We’re thrilled to announce the profitable completion of our System and Group Controls (SOC) 2 Sort 2 audit, performed by A-LIGN, with no main findings recognized. You possibly can entry the report upon request at our Help Portal.
This milestone comes as a follow-up to our beforehand introduced SOC 2 Sort 1 audit again in April 2023. To offer a short distinction, the Sort 1 audit reveals that our safety processes and operations are well-established, whereas the Sort 2 audit confirms that we constantly adhere to those practices on a day-to-day foundation. Whereas the idea is simple in rationalization, steady adherence to safety practices could be fairly sophisticated and require a company-wide dedication to cyber safety.
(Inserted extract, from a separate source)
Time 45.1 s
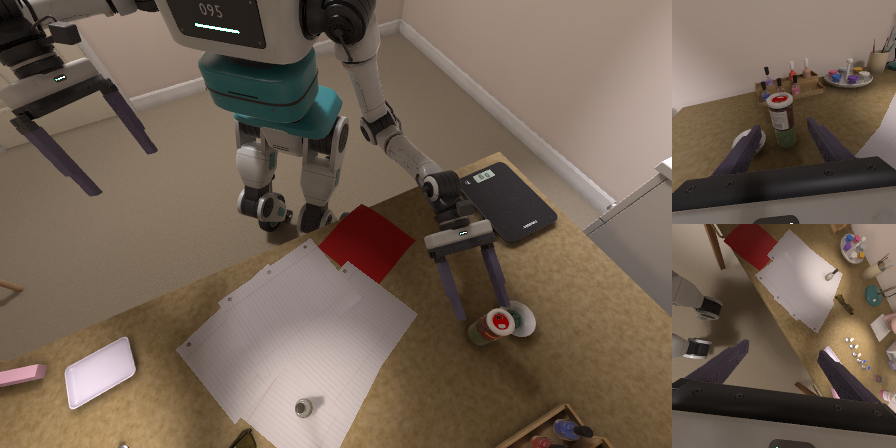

How does this profit our clients?
The completion of this audit doesn’t result in any rapid adjustments to our each day enterprise operations or the functioning of the Manychat platform. What it does accomplish is the verification that our processes, safety and infrastructure methods, each of their documentation and execution, successfully assist the safety of buyer’s information.
Virtually talking, our workers adhere to multi-factor authentication (MFA), have need-to-know and least-privilege entry to particular methods, and bear periodic entry evaluations to make sure that solely approved people have applicable entry for authentic causes. We keep thought vulnerability and patch administration processes. We implement code evaluations and pull requests earlier than merging any code, together with automated deployment procedures. These practices not solely guarantee consistency but additionally decrease exterior interference and forestall many widespread errors. Moreover, our logging and notification methods are in place to promptly detect and alert us on any suspicious actions that require our consideration. For a complete overview of all our safety and compliance controls, please consult with our SOC 2 Sort 2 report.
Essentially, the rules behind SOC 2 Sort 2 controls function sound pointers for designing and working methods usually. This audit affirms that our operational practices align with these basic rules.
What’s on the horizon?
Acquiring the SOC 2 Sort 2 report alongside our ISO/IEC 27001 certification is a big achievement. Presently, we’ve a sturdy basis for pursuing different compliance certifications and audits, and our roadmap shall be influenced by the particular wants of our clients. For those who require compliance with ISO/IEC 27701, GDPR-CARPA, NIST CSF, or every other particular certifications, please don’t hesitate to succeed in out to us upon request by way of the Help Portal.
The contents of this weblog have been independently ready and are for informational functions solely. The opinions expressed are these of the creator and don’t essentially mirror the views of ManyChat or every other get together. Particular person outcomes could range.